Prior skills and knowledge and the L&D, VET intersection

Continuing on from my last post and in response to a question from one of the Linkedin Groups I am involved with, I want to look at how the knowledge, skills and experience that a person brings to a role are incorporated in this model.  My initial answer was that this is, could and should be handled through the RPL process of the Training organisation which is involved in the model.  This is I think however not the entire picture of what is going on here and why, because really there are three things happening all of which may be heading towards different outcomes.
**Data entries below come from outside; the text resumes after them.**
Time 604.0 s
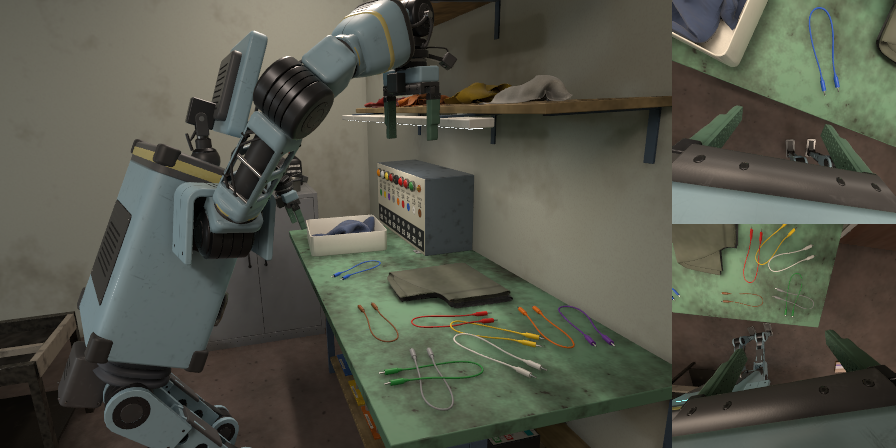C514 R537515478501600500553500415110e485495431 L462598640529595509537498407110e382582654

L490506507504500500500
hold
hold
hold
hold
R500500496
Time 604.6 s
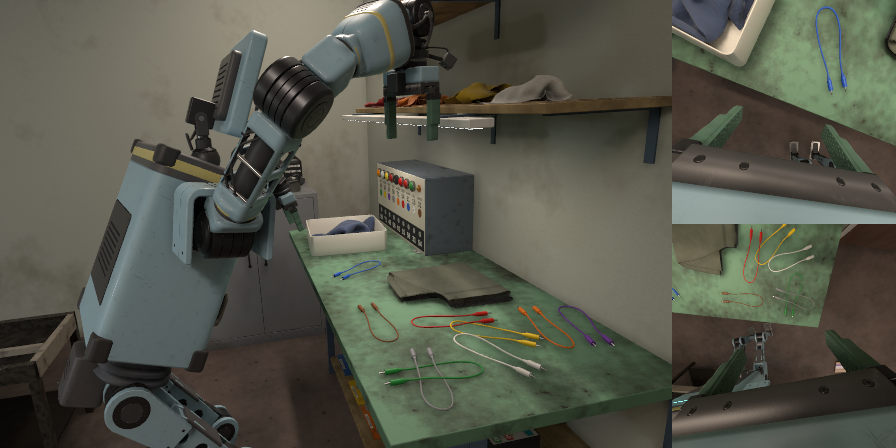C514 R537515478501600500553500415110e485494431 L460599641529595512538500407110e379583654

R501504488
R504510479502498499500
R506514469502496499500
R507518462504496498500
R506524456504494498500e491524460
Firstly we have the person who comes to a role with a set of skills, knowledge and experience, some of which may be directly applicable to the role in question while others may not.  Secondly we have the organisation whose goal is to, at least at a base level, ensure that all of their staff have whatever minimum set of skills and knowledge they have decided is applicable.  Thirdly we have the RTO who is trying to tie all of these threads and others together and translate that into formal outcomes.  Now I have discussed some ideas around how this third piece might be achieved here, but I will discuss additional ideas here as well.
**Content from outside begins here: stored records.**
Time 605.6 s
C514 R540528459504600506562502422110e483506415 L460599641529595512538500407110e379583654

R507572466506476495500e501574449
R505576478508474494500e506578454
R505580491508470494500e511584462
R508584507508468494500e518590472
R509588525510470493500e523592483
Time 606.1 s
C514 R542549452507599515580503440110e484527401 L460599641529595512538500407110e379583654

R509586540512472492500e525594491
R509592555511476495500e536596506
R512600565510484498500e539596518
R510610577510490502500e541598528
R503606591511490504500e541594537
Lets start with the organisation whom the person is employed by.  There are two issues here, the first is that all organisations have a level of expectation in relation to the skills and knowledge of their employees and seek to have all of their employees at that level.  Additionally however even with industry transportable skills, there may be quite large differences in the way those skills are utilised or play out between different organisations.  For example it may be the case and often is that two different community service providers may be ustilising totally difference delivery and care models.  Both of these models will use and rely on the same set of skills and knowledge, however those same skills and how they relate to service delivery and care, how they are used and at what level will depend on the model and the employees place within that model. So these issues then in turn lead to the need to train people in ‘how we do things here,’ it also points to one of the biggest complaints organisations make about staff they hire who have been trained ‘generically’ by a provider; while they may have certain skills and knowledge they don’t possess the organisational mindset around how these skills are used.  This in turn of course leads to over training of staff, needless refresher courses and a range of other activities that are done in the name of compliance, but ultimately just cost the organisation money.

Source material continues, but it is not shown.